Blindly Guided by Superstitions


Amanda Ross, Reporter

Superstition: a widely held but unjustified belief in supernatural causation leading to certain consequences of an action or event, or a practice based on such a belief. 

Whether it’s being cautious of walking under a ladder, knocking on wood, or your own personal ritual, chances are you follow a superstition. It’s interesting to explore what causes somebody to adopt superstitions into their lives, whether consciously or subconsciously.

Sophomore, Emerson Burt, shared some of her superstitions.

“I believe if you break a mirror it’s bad luck,” Burt said. “And I have ones with volleyball, like if I play super well with a pair of socks, I don’t wash them until I play bad in them.
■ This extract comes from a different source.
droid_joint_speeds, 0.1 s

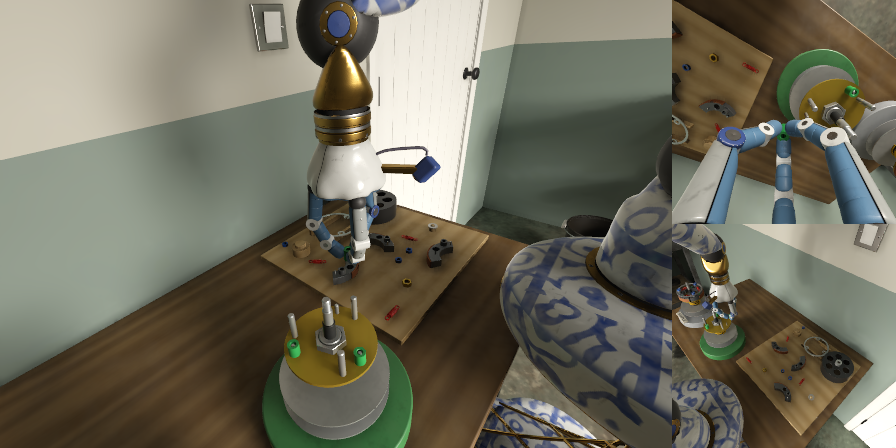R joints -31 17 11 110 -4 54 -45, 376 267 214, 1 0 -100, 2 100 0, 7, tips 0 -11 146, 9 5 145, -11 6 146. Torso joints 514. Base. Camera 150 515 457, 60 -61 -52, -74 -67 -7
I also don’t like it when other people touch my knee pads.”

Naomi Baraban, a senior bass player and track runner at Novato High, also spoke on her superstitious beliefs.

“Just a routine I go through before I perform; like if I have to perform I’m gonna have to listen to the whole setlist before I play it,” Baraban said. “Before any race, I do the same thing. As in, for the last 7 minutes before the race, I gotta be on my own, nobody talking to me.”

When asked if she feels a difference when she doesn’t go through her usual routines, Baraban said “It just doesn’t feel right. Those routines clear my mind to be able to do those things.”

Although some live by these rituals, others feel differently about superstitions. 

Junior at Novato High, Ella Bilbija, said she isn’t a superstitious person.

“Everything happens for a reason; why would throwing salt over your shoulder change that?”

Ailish Lowth, a Novato High sophomore, feels the same way.

“I just don’t think small things like wearing a certain thing or having a lucky item has any effect on life,” said Lowth. “I can see why some people have small traditions or superstitions because it gives them a sense of stability, but I don’t think it has any real effect on anything.”

Superstitions lack the proof to back them up, so why do some follow them? Maybe it’s the tiny chance that you truly will be given bad luck if you don’t knock on wood. Trying to capture some control over life is appealing to many people who might feel powerless in general. 

An article in Medical News Today took a deeper look into the psychological mechanisms behind superstitious thinking. 

“Sometimes superstitions can have a soothing effect, relieving anxiety about the unknown and giving people a sense of control over their lives. This may also be the reason why superstitions have survived for so long — people have passed them on from generation to generation,” write Ana Sandoiu in Medical News Today. 

Life can be overwhelming and uncertain, so we tend to do whatever we can to maintain a sense of calm and control; even if that requires following beliefs that possess no real proof to be true.